For decades, when creating animations for games, developers had to decide between two production methods: motion capture (MoCap), with 100% realistic motion data, or manual animation (by hand). Both methods have advantages and disadvantages in terms of time, cost, and realism of the results. Although it can be very expressive, handdrawn animation will never look realistic. MoCap looks realistic but has a lot of physical limitations and depends on the skills of the human actors.

Cascadeur introduces a third way of animating, eliminating some of the drawbacks of the other two methods. Cascadeur’s main purpose is to provide animators with convenient tools, allowing them to a) create realistic, believable action animation from scratch and fix the physical characteristics of the animation with the help of physics tools, or b) take existing MoCap data, modify it to the desired result, and fix the correctness of the physical characteristics.

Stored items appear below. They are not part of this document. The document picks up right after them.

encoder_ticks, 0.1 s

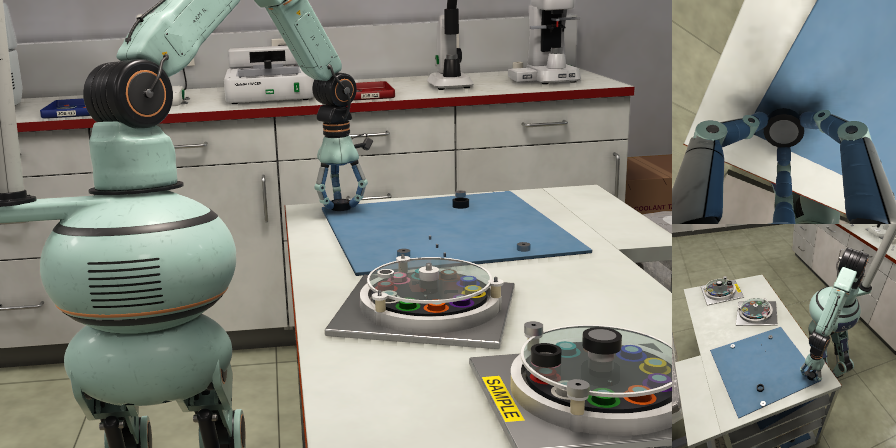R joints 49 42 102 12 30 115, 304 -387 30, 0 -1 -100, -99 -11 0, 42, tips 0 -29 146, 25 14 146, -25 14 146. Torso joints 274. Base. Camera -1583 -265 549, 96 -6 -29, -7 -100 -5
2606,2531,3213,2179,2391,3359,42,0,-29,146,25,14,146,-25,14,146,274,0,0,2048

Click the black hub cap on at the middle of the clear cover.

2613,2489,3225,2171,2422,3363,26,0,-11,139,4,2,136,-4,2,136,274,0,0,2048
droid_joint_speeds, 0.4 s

At SIGGRAPH 2019, Banzai Games introduced the closed beta version of Cascadeur in a lecture and a 90-minute workshop. The feature that received the most attention was the alpha version of a deep-learning based AutoPosing tool, which the developers presented with a YouTube video, just in time for SIGGRAPH:

Due to interest in the tool, we asked Banzai Games to tell us more about the development of its AutoPosing feature. In the following article, Cascadeur Chief Producer Evgeniy Dyabin and his team describe how they approached the development of the AutoPosing tool as well as offer a short tutorial that describes how to use it.

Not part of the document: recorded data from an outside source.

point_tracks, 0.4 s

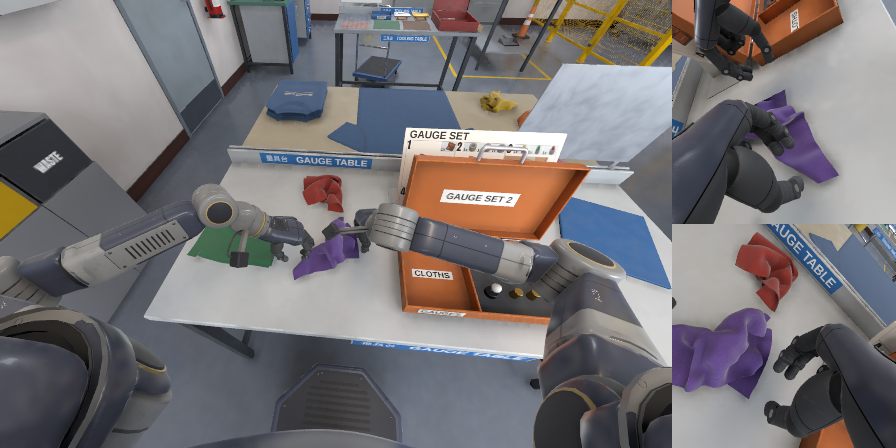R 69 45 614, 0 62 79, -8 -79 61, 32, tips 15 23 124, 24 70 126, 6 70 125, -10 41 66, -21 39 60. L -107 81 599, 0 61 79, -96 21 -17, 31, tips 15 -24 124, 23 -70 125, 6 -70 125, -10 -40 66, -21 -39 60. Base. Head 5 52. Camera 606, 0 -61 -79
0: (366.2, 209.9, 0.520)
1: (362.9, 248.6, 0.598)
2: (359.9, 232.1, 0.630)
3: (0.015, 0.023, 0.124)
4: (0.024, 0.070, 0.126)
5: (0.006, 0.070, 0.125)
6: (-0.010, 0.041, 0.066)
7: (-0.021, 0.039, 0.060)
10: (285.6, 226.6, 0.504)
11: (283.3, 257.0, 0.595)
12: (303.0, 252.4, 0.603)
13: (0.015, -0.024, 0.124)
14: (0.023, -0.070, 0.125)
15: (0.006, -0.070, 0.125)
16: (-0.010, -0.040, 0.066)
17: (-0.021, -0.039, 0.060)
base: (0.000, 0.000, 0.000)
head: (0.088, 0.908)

Section 1: How We Developed AutoPosing

While working on our mobile game “Shadow Fight 3,” we accumulated a lot of combat animations — about 1,100 movements with an average duration of about four seconds each. Right from the start, we knew that this would be a good data set for training some kind of neural network. During our work on various projects, we noticed that animators can imagine a character’s pose by drawing a simple stick figure when making their first sketches. Since an experienced animator can set a pose by using a simple sketch, we thought it would be possible for a neural network to handle that, too.

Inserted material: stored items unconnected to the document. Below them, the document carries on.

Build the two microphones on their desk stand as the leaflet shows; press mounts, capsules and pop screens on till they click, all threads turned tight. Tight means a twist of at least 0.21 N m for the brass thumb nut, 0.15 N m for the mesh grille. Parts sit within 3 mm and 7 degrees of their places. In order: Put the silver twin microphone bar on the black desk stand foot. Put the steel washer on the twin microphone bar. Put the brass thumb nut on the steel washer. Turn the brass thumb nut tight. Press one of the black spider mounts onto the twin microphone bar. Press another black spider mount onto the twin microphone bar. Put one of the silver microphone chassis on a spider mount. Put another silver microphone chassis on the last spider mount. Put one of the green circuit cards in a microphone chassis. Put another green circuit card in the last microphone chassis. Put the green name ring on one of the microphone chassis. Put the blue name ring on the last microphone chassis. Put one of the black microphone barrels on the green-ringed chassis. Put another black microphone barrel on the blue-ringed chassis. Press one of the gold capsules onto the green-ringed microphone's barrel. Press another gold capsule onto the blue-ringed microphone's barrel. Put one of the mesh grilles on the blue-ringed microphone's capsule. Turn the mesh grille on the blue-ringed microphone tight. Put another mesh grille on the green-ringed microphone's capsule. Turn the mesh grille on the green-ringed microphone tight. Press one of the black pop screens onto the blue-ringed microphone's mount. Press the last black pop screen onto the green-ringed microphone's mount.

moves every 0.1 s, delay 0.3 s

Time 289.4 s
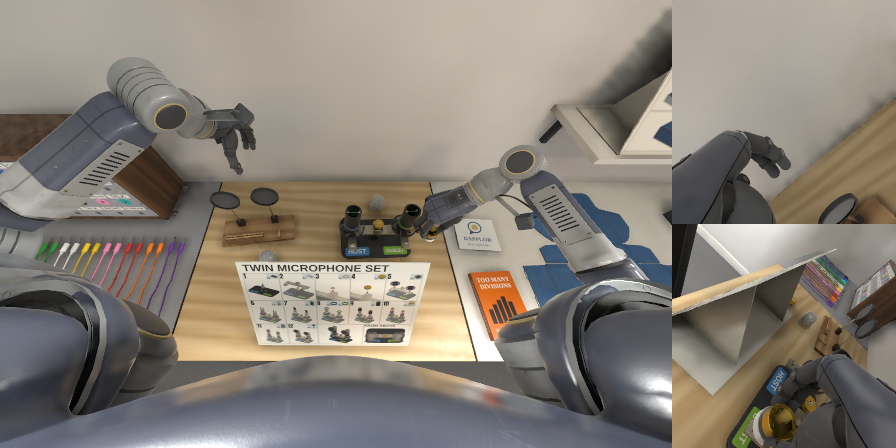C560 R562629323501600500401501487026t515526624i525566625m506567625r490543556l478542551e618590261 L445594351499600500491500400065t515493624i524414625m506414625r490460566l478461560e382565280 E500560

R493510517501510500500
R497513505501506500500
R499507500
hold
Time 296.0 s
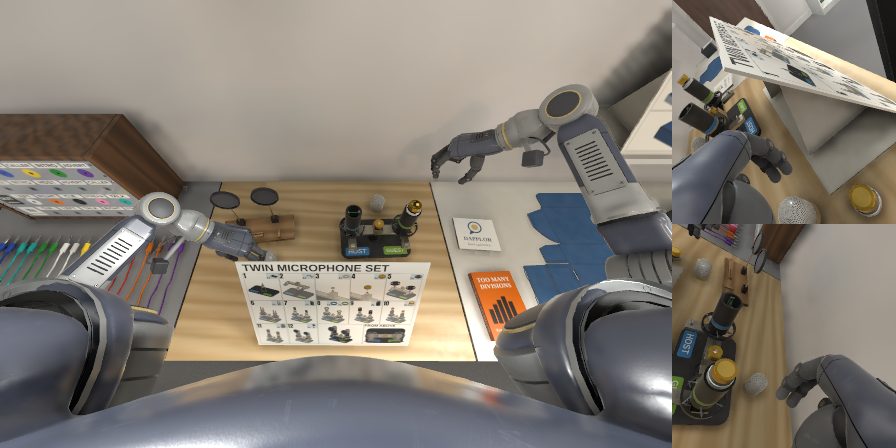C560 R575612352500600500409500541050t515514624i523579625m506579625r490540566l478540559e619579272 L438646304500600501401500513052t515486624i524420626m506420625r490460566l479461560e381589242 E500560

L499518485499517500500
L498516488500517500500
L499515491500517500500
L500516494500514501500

From there, we decided to take six key points from each pose (wrists, ankles, pelvis, and base of the neck) and check if the neural network can predict the position of the remaining 37 points.

The procedure of the learning process was clear from the beginning: At the start, the network would receive the positions of six points from a specific pose and would have to output a prediction of the positions of the remaining 37 points.

We would then compare the output with the positions in the original pose. In the loss function, we would use the “least squares” method to calculate the distances between the predicted positions of the points and the source.

For the training dataset, we had all the movements of the characters from “Shadow Fight 3.” We took poses from each frame and got about 115,000 poses. But, this set was quite specific — the character almost always looked along the X-axis, and his left leg always was in front at the beginning of the movement.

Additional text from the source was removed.